Multiple/Logistic Regression

8.2

  1. Equation of the Regression Line:

Avg. Birth Weight = -1.93 x Parity + 120.07

  1. The slope in this context is the coefficient of the “parity” variable, i.e whether the baby was first born or not.

If the baby was first born, this line predicts the birth weight to be -1.93 + 120.07 = 118.14

  1. I would say no, there isn’t statistically significant relationship, because our p value is over 10%, meaning there is a relatively large chance the variability explained by this variable is simply due to chance.

8.4

  1. Equation of the regression line:

Days Absent = -9.11 x eth + 3.10 X sex + 2.15 X lrn + 18.93

  1. In this context the slopes each correspond to coefficients of the variables (ethnic background, gender and learner classification).

  2. Residual is calculated as Actual - Predicted.

Actual = 2

Predicted = 0 X -9.11 + 1 X 3.10 + 1 X 2.15 = 5.25

Residual = 2 - 5.25 = -3.25

R-Squared

var_e <- 240.57
var_y <- 264.17


R2 <- 1 - (var_e / var_y)

R2
## [1] 0.08933641

R-Squared (Adjusted):

var_e <- 240.57
var_y <- 264.17

n <- 146

k <- 3

R2_adj <- 1 - (var_e / var_y) * ((n - 1)/(n - k - 1))

R2_adj
## [1] 0.07009704

8.8

The first variable we should remove would be “No Ethnicity”, since it has the lowest Adjusted R-squared.

8.16

  1. At first glance, it looks that any o-rings at the highest temperatures (greater than 75 degrees), are not damaged at all. Lower than 57 degrees, and the majority of o-rings are damaged. Anywhere in between, 0 or a minority of o-rings are damaged.

  2. The “Estimate” column lists the coefficient of the predictor variables, as well as the intercept (which is a number without a corresponding variable that is added to the final equation).

The “Std Error” column is the Standard Error of the corresponding point estimate (which is the standard deviation of the sample distribution).

Z-value is the # of Std. Errors away from the sample mean which our point estimate lies.
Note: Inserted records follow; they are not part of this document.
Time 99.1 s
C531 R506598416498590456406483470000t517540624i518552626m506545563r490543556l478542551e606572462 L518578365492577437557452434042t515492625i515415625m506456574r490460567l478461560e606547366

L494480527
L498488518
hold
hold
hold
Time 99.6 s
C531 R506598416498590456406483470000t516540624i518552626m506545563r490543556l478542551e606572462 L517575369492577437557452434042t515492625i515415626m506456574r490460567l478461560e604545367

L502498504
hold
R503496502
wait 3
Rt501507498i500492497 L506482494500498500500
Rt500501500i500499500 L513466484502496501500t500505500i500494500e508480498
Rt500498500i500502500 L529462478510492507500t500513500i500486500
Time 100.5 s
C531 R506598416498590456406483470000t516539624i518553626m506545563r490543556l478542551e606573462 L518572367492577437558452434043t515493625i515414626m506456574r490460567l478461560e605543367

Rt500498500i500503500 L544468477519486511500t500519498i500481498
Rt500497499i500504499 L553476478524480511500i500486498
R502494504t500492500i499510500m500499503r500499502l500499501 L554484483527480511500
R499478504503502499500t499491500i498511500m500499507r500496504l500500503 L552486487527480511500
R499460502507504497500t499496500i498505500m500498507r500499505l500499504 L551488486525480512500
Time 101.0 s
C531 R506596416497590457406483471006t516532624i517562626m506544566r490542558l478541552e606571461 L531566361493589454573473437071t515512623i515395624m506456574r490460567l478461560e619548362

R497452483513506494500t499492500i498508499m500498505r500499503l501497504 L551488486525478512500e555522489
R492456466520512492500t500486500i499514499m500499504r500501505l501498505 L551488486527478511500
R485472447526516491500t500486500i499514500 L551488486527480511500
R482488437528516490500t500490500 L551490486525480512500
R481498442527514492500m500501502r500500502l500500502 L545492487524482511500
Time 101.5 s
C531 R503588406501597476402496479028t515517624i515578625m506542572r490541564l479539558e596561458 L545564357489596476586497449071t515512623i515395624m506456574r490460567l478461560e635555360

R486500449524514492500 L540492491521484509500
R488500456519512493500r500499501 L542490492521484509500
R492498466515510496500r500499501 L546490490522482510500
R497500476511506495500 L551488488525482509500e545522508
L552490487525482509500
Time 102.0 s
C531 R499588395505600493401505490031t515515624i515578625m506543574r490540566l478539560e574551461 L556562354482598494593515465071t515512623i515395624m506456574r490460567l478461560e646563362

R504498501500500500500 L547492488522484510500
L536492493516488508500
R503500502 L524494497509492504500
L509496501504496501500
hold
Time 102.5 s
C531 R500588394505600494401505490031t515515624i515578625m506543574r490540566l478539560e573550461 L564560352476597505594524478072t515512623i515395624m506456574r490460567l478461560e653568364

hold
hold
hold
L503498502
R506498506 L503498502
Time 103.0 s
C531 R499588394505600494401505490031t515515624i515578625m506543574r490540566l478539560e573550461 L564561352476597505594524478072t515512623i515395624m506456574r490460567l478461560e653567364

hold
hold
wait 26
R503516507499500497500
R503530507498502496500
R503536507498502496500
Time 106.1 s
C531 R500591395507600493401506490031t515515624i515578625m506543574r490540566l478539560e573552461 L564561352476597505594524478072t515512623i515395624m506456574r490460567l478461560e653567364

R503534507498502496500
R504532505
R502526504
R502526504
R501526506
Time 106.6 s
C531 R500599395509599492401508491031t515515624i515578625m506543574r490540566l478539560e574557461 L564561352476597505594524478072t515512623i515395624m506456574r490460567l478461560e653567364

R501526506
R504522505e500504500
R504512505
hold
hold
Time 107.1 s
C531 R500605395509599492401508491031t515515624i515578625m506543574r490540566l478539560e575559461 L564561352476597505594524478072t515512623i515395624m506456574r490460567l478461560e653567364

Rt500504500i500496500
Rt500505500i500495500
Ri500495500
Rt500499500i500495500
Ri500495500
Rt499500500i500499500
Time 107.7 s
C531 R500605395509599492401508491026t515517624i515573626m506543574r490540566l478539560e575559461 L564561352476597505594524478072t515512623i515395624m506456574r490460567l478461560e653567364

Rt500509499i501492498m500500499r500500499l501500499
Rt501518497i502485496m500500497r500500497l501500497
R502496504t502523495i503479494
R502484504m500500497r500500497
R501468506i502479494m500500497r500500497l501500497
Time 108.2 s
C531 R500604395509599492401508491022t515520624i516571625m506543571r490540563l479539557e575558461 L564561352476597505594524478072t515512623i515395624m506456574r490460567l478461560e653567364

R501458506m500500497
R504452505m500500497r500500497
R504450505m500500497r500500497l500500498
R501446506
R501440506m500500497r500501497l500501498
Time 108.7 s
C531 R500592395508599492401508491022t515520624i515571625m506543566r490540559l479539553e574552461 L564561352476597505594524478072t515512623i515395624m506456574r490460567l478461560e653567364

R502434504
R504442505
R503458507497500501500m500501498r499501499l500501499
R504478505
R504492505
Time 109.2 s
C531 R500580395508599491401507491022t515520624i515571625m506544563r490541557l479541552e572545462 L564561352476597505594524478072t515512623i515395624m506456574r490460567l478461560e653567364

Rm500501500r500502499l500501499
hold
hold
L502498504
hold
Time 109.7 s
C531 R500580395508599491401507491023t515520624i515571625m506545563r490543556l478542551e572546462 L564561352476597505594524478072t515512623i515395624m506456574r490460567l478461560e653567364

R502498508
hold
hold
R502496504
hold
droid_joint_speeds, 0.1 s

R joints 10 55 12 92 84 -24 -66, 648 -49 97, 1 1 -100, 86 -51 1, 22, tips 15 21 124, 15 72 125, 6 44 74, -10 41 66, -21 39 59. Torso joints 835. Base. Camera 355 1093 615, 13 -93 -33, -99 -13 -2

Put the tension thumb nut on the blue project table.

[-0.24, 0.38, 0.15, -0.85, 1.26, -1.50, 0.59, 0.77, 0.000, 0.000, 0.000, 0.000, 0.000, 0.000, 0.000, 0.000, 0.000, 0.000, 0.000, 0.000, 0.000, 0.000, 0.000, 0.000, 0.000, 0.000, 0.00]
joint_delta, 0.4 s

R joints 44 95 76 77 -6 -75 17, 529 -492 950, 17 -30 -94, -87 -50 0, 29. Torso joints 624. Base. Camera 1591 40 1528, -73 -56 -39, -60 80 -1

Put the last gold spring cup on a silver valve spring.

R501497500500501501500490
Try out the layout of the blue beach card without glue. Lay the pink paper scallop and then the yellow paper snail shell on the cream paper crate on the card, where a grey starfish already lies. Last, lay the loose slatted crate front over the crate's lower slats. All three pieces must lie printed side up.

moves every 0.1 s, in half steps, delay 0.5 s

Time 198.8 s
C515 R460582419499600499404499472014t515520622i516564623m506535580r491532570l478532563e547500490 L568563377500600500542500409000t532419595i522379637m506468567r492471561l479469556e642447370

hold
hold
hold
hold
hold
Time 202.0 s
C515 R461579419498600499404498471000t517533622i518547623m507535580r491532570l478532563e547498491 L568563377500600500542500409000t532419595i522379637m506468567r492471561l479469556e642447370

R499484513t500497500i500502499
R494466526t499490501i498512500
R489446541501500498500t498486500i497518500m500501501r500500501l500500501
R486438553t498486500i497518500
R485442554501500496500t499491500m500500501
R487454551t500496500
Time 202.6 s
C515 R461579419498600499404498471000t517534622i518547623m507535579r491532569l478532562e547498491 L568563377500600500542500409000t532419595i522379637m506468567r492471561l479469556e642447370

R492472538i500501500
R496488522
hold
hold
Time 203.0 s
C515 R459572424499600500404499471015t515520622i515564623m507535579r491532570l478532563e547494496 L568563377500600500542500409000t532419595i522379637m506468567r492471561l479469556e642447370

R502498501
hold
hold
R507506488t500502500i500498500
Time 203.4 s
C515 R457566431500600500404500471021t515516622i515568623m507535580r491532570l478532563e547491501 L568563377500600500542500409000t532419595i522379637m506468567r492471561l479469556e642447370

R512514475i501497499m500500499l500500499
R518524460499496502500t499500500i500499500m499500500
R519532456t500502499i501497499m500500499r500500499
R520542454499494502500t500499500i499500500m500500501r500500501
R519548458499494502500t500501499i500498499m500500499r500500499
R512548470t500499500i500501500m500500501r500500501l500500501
Pr(>Z) column is the probability of us observing the point estimate based purely on chance. The higher the p value the less likely the variable is associated with our outcome.

  1. Logistic model formula: logit(p) = -0.2162 X Temperature + 11.6630

  2. Based on the model, it does look like temperature is strongy associated with failing o-rings. The p-value is essentially 0.

8.18

q_temp <- c(51,53,55)

q_exps <- 11.6630 - 0.2162*q_temp

q_phats <- (exp(1)^q_exps)/(1+exp(1)^q_exps)

q_phats
## [1] 0.6540297 0.5509228 0.4432456
temps <- seq(51,71,2)

p_hats <- c(q_phats,0.341,0.251,0.179,0.124, 0.084,0.056,0.037,0.024)

plot(x = temps, y = p_hats)
lines(x = temps, y = p_hats)

I don’t have concerns over using logistic regression, but the data points seem to be very few. We only have a one observation of flights at below 57 degrees, as well as just a few at higher temperatures. I would like to see some more data at those temperatures.

Key factors in validating logistic regression models are:

  1. Verify each predictor variable is linearly related to corresponding logit() values. This can’t be easily done without lots of data, and we only have a few data points. So we will have to assume this is true.

  2. Verify each observation is independent. Given our limited information we will have to assume this is true as well.